Shiekhattar R, Mermelstein F, Fisher R P, Drapkin R, Dynlacht B, Wessling H C, Morgan D O, Reinberg D
Howard Hughes Medical Institute, Department of Biochemistry, Robert Wood Johnson Medical School, University of Medicine and Dentistry of New Jersey, Piscataway 08854-5635.
Nature. 1995 Mar 16;374(6519):283-7. doi: 10.1038/374283a0.
Transcription factor IIH (TFIIH) contains a kinase capable of phosphorylating the carboxy-terminal domain (CTD) of the largest subunit of RNA polymerase II (RNAPII). Here we report the identification of the Cdk-activating kinase (Cak) complex (Cdk7 and cyclin H) as a component of TFIIH after extensive purification of TFIIH by chromatography.
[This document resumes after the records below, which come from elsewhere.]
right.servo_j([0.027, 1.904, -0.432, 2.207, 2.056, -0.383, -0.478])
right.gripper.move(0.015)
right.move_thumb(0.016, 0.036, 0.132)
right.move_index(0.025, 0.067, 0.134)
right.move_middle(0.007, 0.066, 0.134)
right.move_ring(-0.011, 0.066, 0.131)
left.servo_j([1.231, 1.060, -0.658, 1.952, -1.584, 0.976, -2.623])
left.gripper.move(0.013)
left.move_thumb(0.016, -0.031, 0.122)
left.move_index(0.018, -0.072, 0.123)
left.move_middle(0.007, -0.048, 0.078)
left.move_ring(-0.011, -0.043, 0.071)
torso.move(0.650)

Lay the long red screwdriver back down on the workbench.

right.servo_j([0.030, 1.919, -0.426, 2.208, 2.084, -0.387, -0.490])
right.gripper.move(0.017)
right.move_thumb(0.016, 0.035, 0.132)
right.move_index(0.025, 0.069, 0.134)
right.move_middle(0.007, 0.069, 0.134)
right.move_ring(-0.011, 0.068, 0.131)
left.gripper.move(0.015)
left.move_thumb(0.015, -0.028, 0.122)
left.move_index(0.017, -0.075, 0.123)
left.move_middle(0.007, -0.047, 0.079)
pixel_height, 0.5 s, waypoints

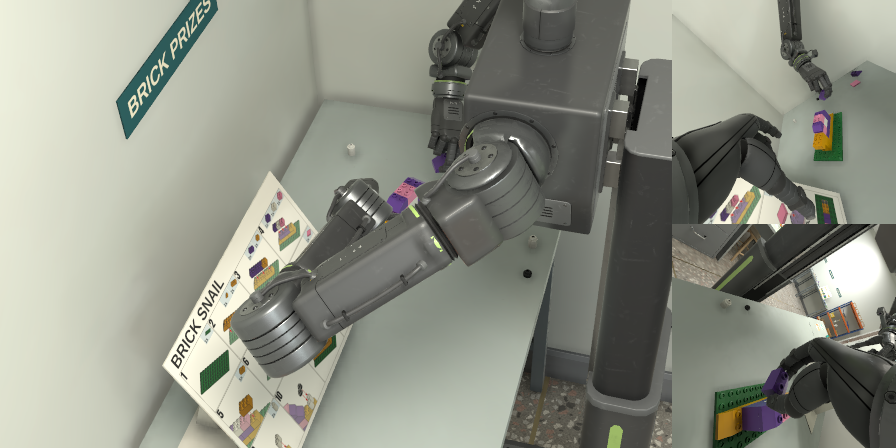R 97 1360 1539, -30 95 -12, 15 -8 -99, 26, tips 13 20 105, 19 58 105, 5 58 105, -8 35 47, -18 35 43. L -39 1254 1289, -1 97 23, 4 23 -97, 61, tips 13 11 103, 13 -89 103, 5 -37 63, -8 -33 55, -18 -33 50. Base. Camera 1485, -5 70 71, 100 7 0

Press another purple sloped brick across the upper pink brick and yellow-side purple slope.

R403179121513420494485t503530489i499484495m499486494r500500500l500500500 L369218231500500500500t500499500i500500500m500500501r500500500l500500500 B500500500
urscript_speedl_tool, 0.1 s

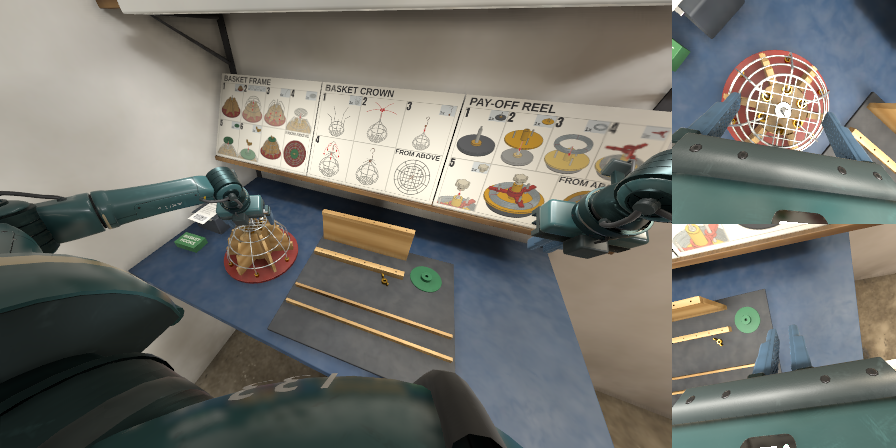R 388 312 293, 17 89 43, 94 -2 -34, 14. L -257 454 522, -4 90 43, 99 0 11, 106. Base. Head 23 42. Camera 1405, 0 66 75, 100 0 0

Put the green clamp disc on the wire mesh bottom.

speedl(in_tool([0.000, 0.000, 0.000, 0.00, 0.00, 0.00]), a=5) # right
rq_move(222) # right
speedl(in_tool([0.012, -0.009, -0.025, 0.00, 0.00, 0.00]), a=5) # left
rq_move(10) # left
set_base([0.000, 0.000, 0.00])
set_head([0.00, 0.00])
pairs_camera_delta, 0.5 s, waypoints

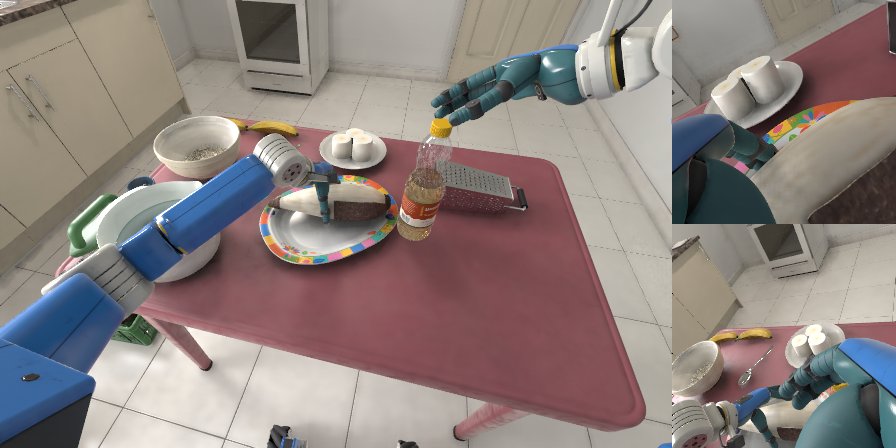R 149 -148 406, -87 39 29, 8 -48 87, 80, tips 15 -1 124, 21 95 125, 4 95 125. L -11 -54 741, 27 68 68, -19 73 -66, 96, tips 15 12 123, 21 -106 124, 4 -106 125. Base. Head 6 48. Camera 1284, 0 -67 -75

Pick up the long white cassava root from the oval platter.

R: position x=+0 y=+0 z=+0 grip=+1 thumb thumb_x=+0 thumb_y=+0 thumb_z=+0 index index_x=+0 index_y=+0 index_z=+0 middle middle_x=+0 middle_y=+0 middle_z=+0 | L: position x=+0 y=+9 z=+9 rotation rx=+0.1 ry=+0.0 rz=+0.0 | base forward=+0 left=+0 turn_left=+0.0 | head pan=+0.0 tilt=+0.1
We find that affinity-purified antibodies directed against cyclin H inhibit TFIIH-dependent transcription and that both cyclin H and Cdk7 antibodies inhibit phosphorylation of the CTD of the largest subunit of the RNAPII in the preinitiation complex. Cak is present in at least two distinct complexes, TFIIH and a smaller complex that is unable to phosphorylate RNAPII in the preinitiation complex. Both Cak complexes, as well as recombinant Cak, phosphorylate a CTD peptide. Finally, TFIIH was shown to phosphorylate both Cdc2 and Cdk2, suggesting that there could be a link between transcription and the cell cycle machinery.
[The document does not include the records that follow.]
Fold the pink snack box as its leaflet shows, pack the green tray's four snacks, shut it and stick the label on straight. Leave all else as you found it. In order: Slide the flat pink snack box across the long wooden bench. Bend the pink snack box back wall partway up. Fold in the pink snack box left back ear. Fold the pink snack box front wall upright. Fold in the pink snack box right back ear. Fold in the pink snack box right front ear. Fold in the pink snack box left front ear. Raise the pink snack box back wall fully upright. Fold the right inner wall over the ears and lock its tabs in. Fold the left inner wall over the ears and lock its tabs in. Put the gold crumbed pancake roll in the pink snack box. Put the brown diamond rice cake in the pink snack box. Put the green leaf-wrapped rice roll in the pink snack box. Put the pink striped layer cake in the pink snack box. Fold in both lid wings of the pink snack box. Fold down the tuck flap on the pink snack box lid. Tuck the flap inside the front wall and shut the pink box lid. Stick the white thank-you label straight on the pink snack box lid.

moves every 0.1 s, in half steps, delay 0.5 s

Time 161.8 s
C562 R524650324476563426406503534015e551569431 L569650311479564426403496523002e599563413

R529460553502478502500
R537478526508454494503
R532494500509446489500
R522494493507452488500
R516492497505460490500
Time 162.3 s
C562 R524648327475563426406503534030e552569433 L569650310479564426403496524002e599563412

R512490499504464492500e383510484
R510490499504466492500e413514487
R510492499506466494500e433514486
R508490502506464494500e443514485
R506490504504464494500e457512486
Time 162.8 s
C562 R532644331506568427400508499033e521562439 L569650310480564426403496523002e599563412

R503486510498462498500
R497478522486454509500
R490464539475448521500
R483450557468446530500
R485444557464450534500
转录因子IIH(TFIIH)含有一种激酶,能够磷酸化RNA聚合酶II(RNAPII)最大亚基的羧基末端结构域(CTD)。在此,我们报告在通过色谱法对TFIIH进行广泛纯化后,鉴定出细胞周期蛋白依赖性激酶激活激酶(Cak)复合物(Cdk7和细胞周期蛋白H)是TFIIH的一个组成部分。我们发现,针对细胞周期蛋白H的亲和纯化抗体可抑制TFIIH依赖性转录,并且细胞周期蛋白H抗体和Cdk7抗体均能抑制起始前复合物中RNAPII最大亚基CTD的磷酸化。Cak存在于至少两种不同的复合物中,即TFIIH和一种较小的复合物,后者在起始前复合物中无法磷酸化RNAPII。两种Cak复合物以及重组Cak均可磷酸化CTD肽段。最后,研究表明TFIIH可磷酸化Cdc2和Cdk2,这表明转录与细胞周期机制之间可能存在联系。